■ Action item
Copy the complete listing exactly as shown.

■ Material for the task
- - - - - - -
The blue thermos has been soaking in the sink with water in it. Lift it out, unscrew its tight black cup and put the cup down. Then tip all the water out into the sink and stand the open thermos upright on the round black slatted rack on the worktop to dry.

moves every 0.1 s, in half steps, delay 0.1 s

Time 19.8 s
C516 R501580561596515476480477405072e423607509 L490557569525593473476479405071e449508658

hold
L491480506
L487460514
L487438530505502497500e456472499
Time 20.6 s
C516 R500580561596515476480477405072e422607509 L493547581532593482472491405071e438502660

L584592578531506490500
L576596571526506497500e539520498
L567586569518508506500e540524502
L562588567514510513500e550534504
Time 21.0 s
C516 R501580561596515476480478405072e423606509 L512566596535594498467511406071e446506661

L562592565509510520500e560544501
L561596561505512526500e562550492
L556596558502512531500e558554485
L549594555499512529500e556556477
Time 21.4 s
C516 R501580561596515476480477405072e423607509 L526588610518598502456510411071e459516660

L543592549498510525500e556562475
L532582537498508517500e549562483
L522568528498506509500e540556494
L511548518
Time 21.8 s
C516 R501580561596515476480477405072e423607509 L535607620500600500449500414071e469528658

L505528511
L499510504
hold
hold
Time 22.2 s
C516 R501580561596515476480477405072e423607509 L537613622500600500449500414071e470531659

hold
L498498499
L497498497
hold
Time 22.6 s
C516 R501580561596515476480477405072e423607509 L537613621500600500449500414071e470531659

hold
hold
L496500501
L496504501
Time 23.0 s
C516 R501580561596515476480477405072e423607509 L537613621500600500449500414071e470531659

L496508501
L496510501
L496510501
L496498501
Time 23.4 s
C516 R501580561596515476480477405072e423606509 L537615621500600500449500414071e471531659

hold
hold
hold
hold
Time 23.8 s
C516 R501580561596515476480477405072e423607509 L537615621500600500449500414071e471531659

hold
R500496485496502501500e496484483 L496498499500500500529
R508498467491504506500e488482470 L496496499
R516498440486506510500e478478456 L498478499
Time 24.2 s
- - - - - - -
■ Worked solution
The blue thermos has been soaking in the sink with water in it. Lift it out, unscrew its tight black cup and put the cup down. Then tip all the water out into the sink and stand the open thermos upright on the round black slatted rack on the worktop to dry.

moves every 0.1 s, in half steps, delay 0.1 s

Time 19.8 s
C516 R501580561596515476480477405072e423607509 L490557569525593473476479405071e449508658

hold
L491480506
L487460514
L487438530505502497500e456472499
Time 20.6 s
C516 R500580561596515476480477405072e422607509 L493547581532593482472491405071e438502660

L584592578531506490500
L576596571526506497500e539520498
L567586569518508506500e540524502
L562588567514510513500e550534504
Time 21.0 s
C516 R501580561596515476480478405072e423606509 L512566596535594498467511406071e446506661

L562592565509510520500e560544501
L561596561505512526500e562550492
L556596558502512531500e558554485
L549594555499512529500e556556477
Time 21.4 s
C516 R501580561596515476480477405072e423607509 L526588610518598502456510411071e459516660

L543592549498510525500e556562475
L532582537498508517500e549562483
L522568528498506509500e540556494
L511548518
Time 21.8 s
C516 R501580561596515476480477405072e423607509 L535607620500600500449500414071e469528658

L505528511
L499510504
hold
hold
Time 22.2 s
C516 R501580561596515476480477405072e423607509 L537613622500600500449500414071e470531659

hold
L498498499
L497498497
hold
Time 22.6 s
C516 R501580561596515476480477405072e423607509 L537613621500600500449500414071e470531659

hold
hold
L496500501
L496504501
Time 23.0 s
C516 R501580561596515476480477405072e423607509 L537613621500600500449500414071e470531659

L496508501
L496510501
L496510501
L496498501
Time 23.4 s
C516 R501580561596515476480477405072e423606509 L537615621500600500449500414071e471531659

hold
hold
hold
hold
Time 23.8 s
C516 R501580561596515476480477405072e423607509 L537615621500600500449500414071e471531659

hold
R500496485496502501500e496484483 L496498499500500500529
R508498467491504506500e488482470 L496496499
R516498440486506510500e478478456 L498478499
Time 24.2 s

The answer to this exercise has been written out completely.